Bowen, R., (2017). Understanding by design. Vanderbilt University Center for Teaching. Available from https://cft.vanderbilt.edu/agreement-by-design/.

Chao, C. (2007). Theory and inquiry: New emphases of assessment. In J. Egbert & E. Hanson-Smith (Eds). Telephone call environments: Research, practice, and critical bug (pp. 240–277). Alexandria, VA: TESOL, Inc.

Chapman, C., & Male monarch, R. (2005). Differentiated cess strategies: 1 tool doesn't fit all. 1000 Oaks. CA: Corwin Press.

Echevarria, J., Vogt, Yard., & Short, D. (2016). Making content comprehensible for English learners (fifth ed.). Boston, MA: Pearson/Allyn & Bacon.

Egbert, J., & Salsbury, T. (2009). Out of complacency and into action: An exploration of professional evolution experiences in school/abode literacy engagement. Teaching Teaching., twenty (4), 375–393

Epstein, J., Sanders, M., Simon, B., Salinas, K., Jansorn, Due north., & Van Voorhis, F. (2002). Schoolhouse, family, and community partnerships: Your handbook for action (second ed.). K Oaks, CA: Corwin Printing.

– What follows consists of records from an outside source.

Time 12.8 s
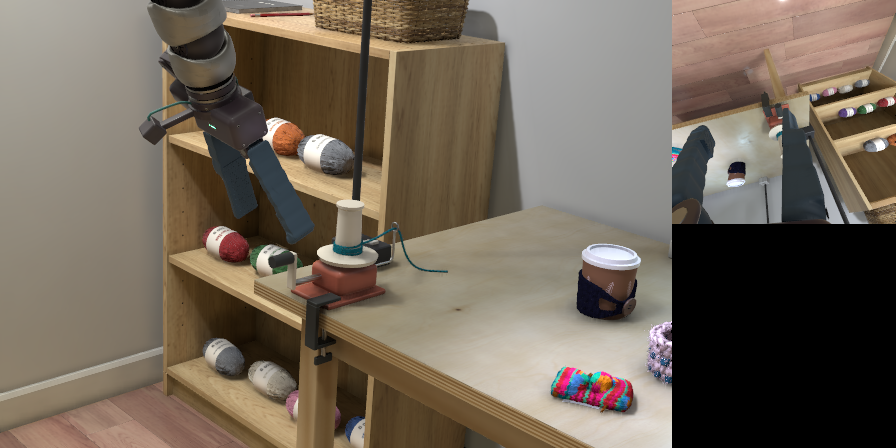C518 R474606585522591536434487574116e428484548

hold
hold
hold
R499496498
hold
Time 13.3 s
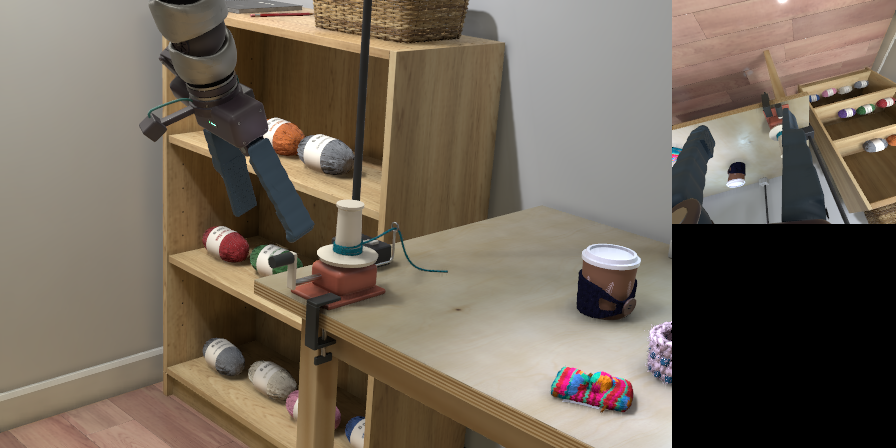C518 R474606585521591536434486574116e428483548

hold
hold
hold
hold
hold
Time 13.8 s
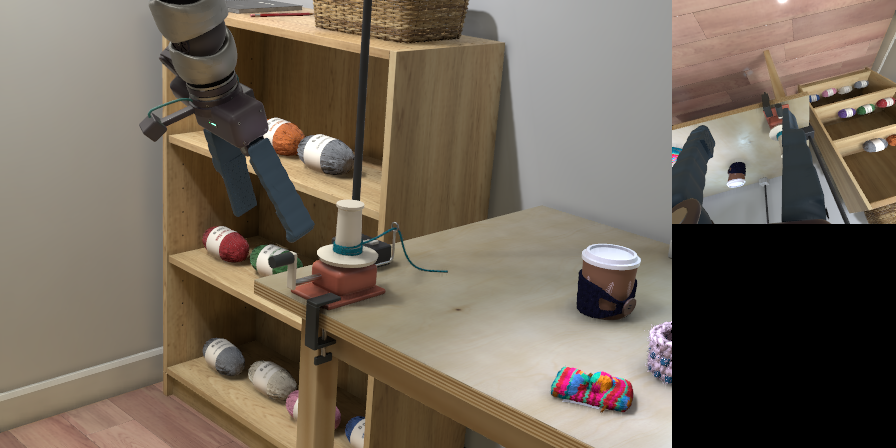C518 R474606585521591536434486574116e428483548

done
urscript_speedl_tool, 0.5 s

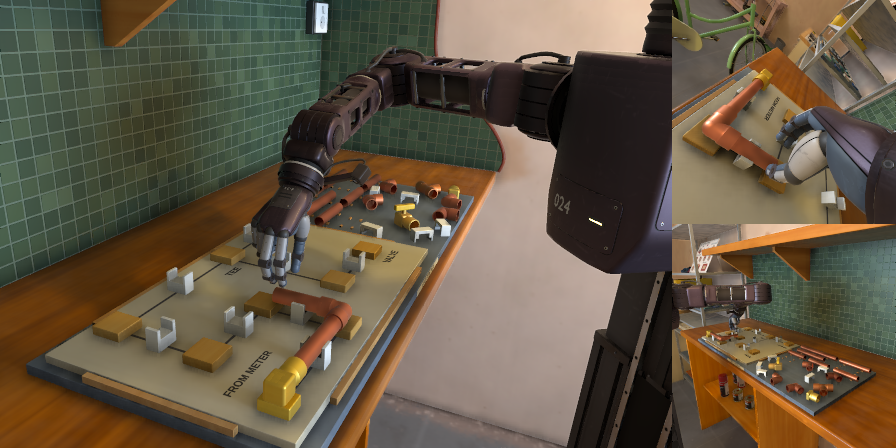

Epstein, J., Simon, B., & Salinas, Thousand. (1997). Involving parents in homework in the middle grades. Phi Delta Kappa Research Bulletin, 18.

Epstein, J., & Van Voorhis, F. (2001). More than minutes: Teachers' roles in designing homework. Educational Psychologist, 36, 181–194.

Van Voorhis, F. (2001). Interactive science homework: An experiment in dwelling and school connections. NASSP Message, 85, 20–32.